Tutorial: Index large data from Apache Spark using SynapseML and Azure AI Search
In this Azure AI Search tutorial, learn how to index and query large data loaded from a Spark cluster. Set up a Jupyter Notebook that performs the following actions:
- Load various forms (invoices) into a data frame in an Apache Spark session
- Analyze them to determine their features
- Assemble the resulting output into a tabular data structure
- Write the output to a search index hosted in Azure AI Search
- Explore and query over the content you created
This tutorial takes a dependency on SynapseML, an open source library that supports massively parallel machine learning over big data. In SynapseML, search indexing and machine learning are exposed through transformers that perform specialized tasks. Transformers tap into a wide range of AI capabilities. In this exercise, use the AzureSearchWriter APIs for analysis and AI enrichment.
Although Azure AI Search has native AI enrichment, this tutorial shows you how to access AI capabilities outside of Azure AI Search. By using SynapseML instead of indexers or skills, you're not subject to data limits or other constraints associated with those objects.
Tip
Watch a short video of this demo at https://www.youtube.com/watch?v=iXnBLwp7f88. The video expands on this tutorial with more steps and visuals.
Prerequisites
You need the synapseml
library and several Azure resources. If possible, use the same subscription and region for your Azure resources and put everything into one resource group for simple cleanup later. The following links are for portal installs. The sample data is imported from a public site.
- SynapseML package 1
- Azure AI Search (any tier) 2
- Azure AI services (any tier) 3
- Azure Databricks (any tier) 4
1 This link resolves to a tutorial for loading the package.
2 You can use the free search tier to index the sample data, but choose a higher tier if your data volumes are large. For billable tiers, provide the search API key in the Set up dependencies step further on.
3 This tutorial uses Azure AI Document Intelligence and Azure AI Translator. In the instructions that follow, provide a multi-service key and the region. The same key works for both services.
4 In this tutorial, Azure Databricks provides the Spark computing platform.
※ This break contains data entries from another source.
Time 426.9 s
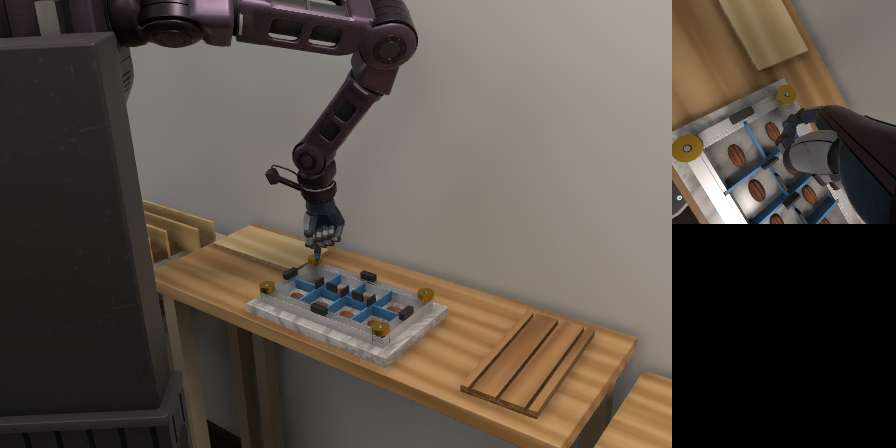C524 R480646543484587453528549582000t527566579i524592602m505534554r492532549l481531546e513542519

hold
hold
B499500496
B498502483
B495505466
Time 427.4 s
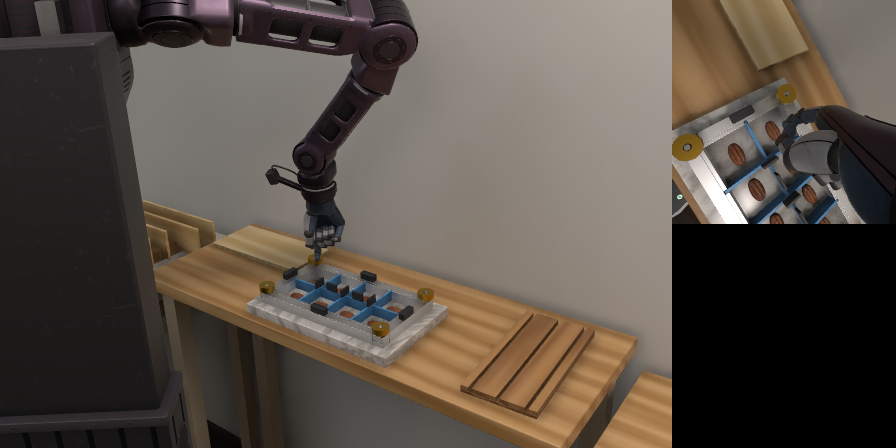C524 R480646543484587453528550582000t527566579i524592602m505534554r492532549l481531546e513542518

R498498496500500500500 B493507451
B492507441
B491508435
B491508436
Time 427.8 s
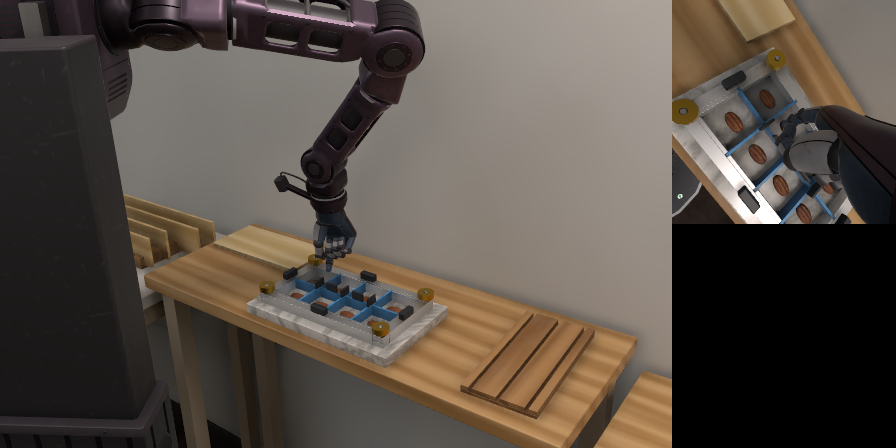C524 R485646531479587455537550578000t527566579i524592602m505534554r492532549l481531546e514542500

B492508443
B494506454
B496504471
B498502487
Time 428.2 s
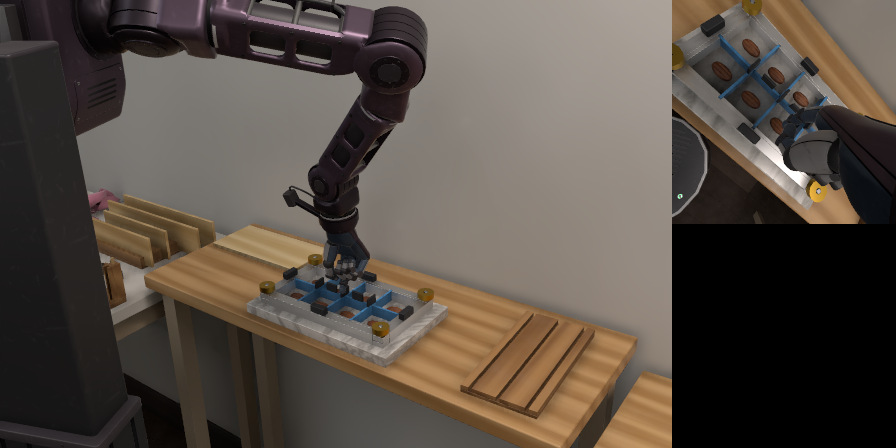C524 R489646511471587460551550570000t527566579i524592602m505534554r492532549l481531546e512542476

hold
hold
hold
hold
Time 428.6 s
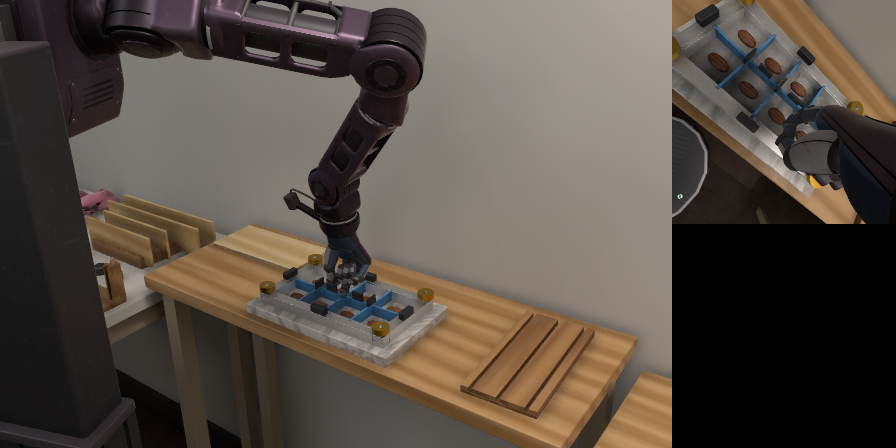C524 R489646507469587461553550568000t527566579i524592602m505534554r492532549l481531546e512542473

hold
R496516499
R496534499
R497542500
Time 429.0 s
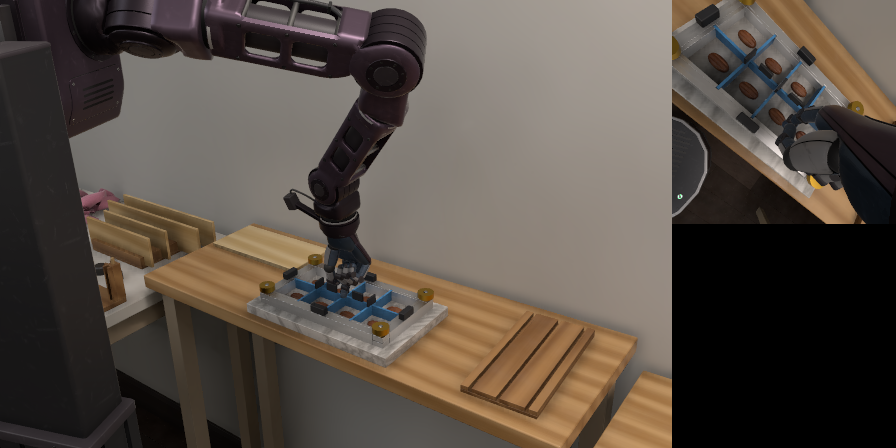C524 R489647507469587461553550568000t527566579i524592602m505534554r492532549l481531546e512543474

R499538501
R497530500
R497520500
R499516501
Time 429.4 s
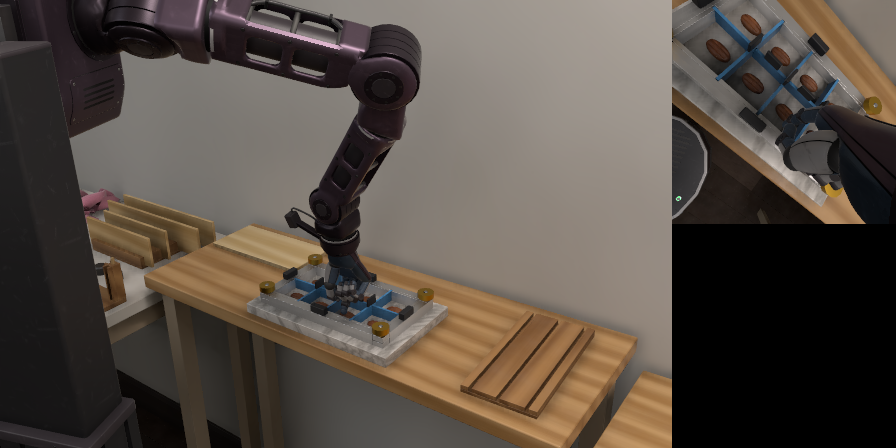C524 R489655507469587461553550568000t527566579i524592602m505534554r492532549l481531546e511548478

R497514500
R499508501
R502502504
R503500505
We used the portal instructions to set up the workspace.
Note
All of the above Azure resources support security features in the Microsoft Identity platform. For simplicity, this tutorial assumes key-based authentication, using endpoints and keys copied from the Azure portal pages of each service. If you implement this workflow in a production environment, or share the solution with others, remember to replace hard-coded keys with integrated security or encrypted keys.
Step 1: Create a Spark cluster and notebook
In this section, create a cluster, install the synapseml
library, and create a notebook to run the code.
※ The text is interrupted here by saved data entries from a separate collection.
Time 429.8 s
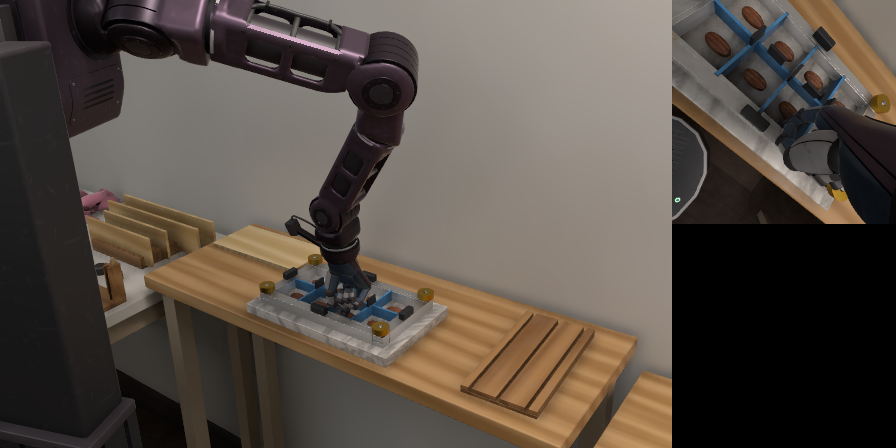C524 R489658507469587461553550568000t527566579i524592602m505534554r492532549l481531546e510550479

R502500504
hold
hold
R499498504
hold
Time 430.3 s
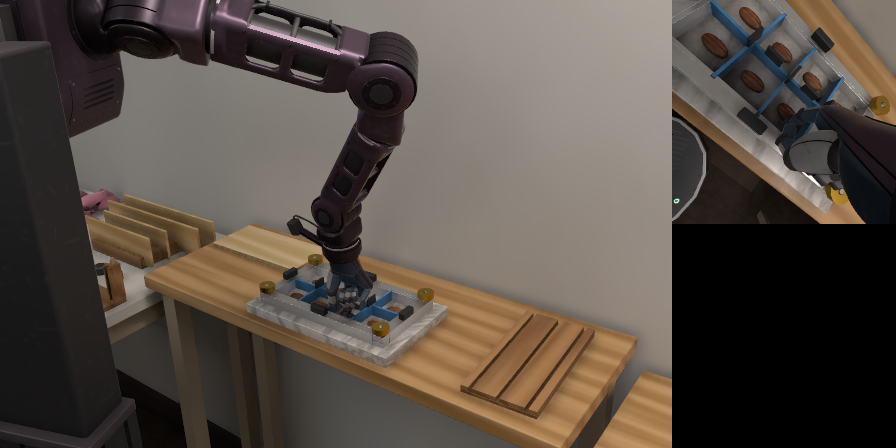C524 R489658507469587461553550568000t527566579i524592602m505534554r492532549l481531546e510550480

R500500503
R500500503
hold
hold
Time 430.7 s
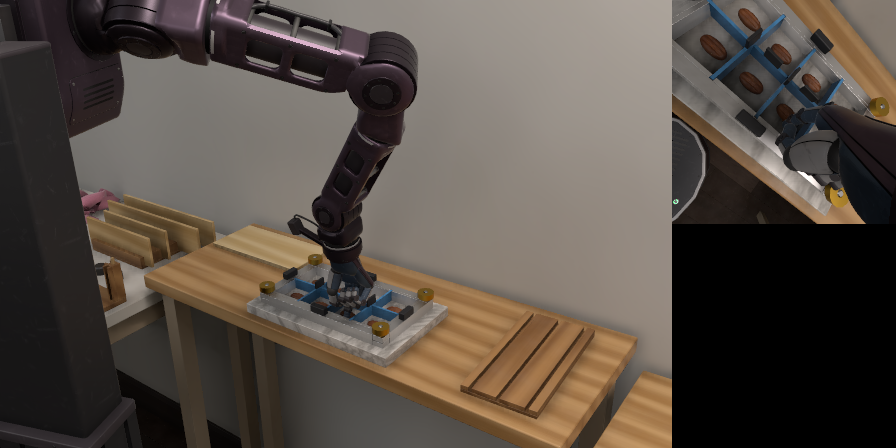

In Azure portal, find your Azure Databricks workspace and select Launch workspace.
On the left menu, select Compute.
Select Create compute.
Accept the default configuration. It takes several minutes to create the cluster.
Install the
synapseml
library after the cluster is created:Select Libraries from the tabs at the top of the cluster's page.
Select Install new.
Select Maven.
In Coordinates, enter
com.microsoft.azure:synapseml_2.12:1.0.4
Select Install.
On the left menu, select Create > Notebook.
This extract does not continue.